| TLDR: GPT Bot is systematically accessing my private ubuntu mirror, ignoring the robots.txt Today in the morning I woke up to the following message from Cloudflare about my quota usage on Cloudflare workers >> Your account has reached 75% of its daily requests limit for Cloudflare Workers and/or Pages Functions This is unusual as only have one worker on my Cloudflare account that proxies my apt repos for my personal PC to specific upstream services. As much as the domain is public, it is not posted anywhere and only used for my home PCs. So i get the Cloudflare worker logs and see about 160k requests in the last 24 hours, up from barely 24(yes 24 in total) to various packaged via my proxy.
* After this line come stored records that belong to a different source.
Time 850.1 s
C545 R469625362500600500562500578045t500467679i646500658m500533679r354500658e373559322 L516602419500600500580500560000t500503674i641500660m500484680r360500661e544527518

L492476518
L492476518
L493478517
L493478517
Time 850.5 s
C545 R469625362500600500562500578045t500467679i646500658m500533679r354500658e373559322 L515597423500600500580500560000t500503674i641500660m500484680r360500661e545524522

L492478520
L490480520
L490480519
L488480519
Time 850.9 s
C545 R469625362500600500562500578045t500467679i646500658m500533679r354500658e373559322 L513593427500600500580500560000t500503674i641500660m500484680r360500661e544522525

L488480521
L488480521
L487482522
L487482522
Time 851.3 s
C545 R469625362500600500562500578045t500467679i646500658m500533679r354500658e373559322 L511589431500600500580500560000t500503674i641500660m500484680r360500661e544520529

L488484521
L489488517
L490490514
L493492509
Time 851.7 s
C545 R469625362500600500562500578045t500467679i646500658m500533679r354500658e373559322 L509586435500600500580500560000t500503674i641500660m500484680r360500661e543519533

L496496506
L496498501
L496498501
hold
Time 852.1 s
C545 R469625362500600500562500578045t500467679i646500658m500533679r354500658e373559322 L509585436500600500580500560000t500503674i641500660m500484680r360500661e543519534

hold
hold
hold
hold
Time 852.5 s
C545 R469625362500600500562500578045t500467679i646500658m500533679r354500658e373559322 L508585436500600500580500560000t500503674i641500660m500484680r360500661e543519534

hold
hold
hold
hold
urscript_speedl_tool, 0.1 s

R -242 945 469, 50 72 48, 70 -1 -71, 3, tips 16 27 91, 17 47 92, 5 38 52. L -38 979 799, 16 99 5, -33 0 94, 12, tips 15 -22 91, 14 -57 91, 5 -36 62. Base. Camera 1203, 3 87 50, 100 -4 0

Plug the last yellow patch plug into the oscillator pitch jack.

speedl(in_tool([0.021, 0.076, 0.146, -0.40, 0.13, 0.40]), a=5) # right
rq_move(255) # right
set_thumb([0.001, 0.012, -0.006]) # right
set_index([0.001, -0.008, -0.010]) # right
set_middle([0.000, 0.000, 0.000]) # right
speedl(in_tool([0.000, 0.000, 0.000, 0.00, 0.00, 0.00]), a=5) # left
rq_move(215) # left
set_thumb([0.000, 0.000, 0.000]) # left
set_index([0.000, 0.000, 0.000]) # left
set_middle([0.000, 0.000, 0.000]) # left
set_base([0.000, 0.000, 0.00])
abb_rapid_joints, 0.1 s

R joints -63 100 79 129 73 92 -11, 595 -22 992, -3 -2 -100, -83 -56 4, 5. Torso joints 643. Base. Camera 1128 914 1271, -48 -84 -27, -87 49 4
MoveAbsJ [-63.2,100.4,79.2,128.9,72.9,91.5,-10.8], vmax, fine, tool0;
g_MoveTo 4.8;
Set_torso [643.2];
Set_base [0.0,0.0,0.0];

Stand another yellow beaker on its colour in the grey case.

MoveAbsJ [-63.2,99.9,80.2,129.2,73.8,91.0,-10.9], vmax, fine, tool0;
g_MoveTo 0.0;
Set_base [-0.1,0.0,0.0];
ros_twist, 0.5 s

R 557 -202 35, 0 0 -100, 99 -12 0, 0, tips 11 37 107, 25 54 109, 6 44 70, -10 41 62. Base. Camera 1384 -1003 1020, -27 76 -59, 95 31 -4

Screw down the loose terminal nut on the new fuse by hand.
Extracted part of the logs is as below >> {
>> "headers": {
>> "accept": "/",
>> "accept-encoding": "gzip, br",
>> "cf-connecting-ip": "74.7.227.53",
>> "cf-ipcountry": "US",
>> "cf-ray": "9d388b074b38d3be",
>> "cf-visitor": "{"scheme":"https"}",
>> "connection": "Keep-Alive",
>> "from": "gptbot(at)openai.com",
>> "host": "XXXXXXXXXXXXXXXXX.brotich.workers.dev",
>> "referer": "https://XXXXXXXXXXXXXXXXX.brotich.workers.dev/ubuntu/pool/universe/z/zephyr/",
>> "user-agent": "Mozilla/5.0 AppleWebKit/537.36 (KHTML, like Gecko; compatible; GPTBot/1.3; +https://openai.com/gptbot)",
>> "x-forwarded-proto": "https",
>> "x-openai-host-hash": "103003167",
>> "x-real-ip": "74.7.227.53"
>> }
>> } as you can see, the request is from GPTBot that collect training data. Now the annoying bit:
- according to openapi, they respect robots.txt. I have this set up on my domain as follows >>> # BEGIN Cloudflare Managed content
>>>
>>> User-agent: *
>>> Content-Signal: search=yes,ai-train=no
>>> Allow: /
>>>
>>> User-agent: Amazonbot
>>> Disallow: /
>>>
>>> User-agent: Applebot-Extended
>>> Disallow: /
>>>
>>> User-agent: Bytespider
>>> Disallow: /
>>>
>>> User-agent: CCBot
>>> Disallow: /
>>>
>>> User-agent: ClaudeBot
>>> Disallow: /
>>>
>>> User-agent: Google-Extended
>>> Disallow: /
>>>
>>> User-agent: GPTBot
>>> Disallow: /
>>>
>>> User-agent: meta-externalagent
>>> Disallow: /
>>>
>>> # END Cloudflare Managed Content This is just a hobby project, and I have put safeguards on Cloudflare to prevent scarping by bot. there is nothing of value in there. it's just a proxy for my own use. why say you respect robots.txt if you dont? |
UA-based blocking will always be a game of whack-a-mole for this. Cloudflare's bot score (available in the Workers environment as `cf.bot_management.score`) is a lot more durable — you can rate-limit or challenge anything under 30 without caring what UA they claim. Pair that with a Turnstile challenge on any endpoint you actually need to protect, and you remove the attack surface entirely rather than blocking individual bots.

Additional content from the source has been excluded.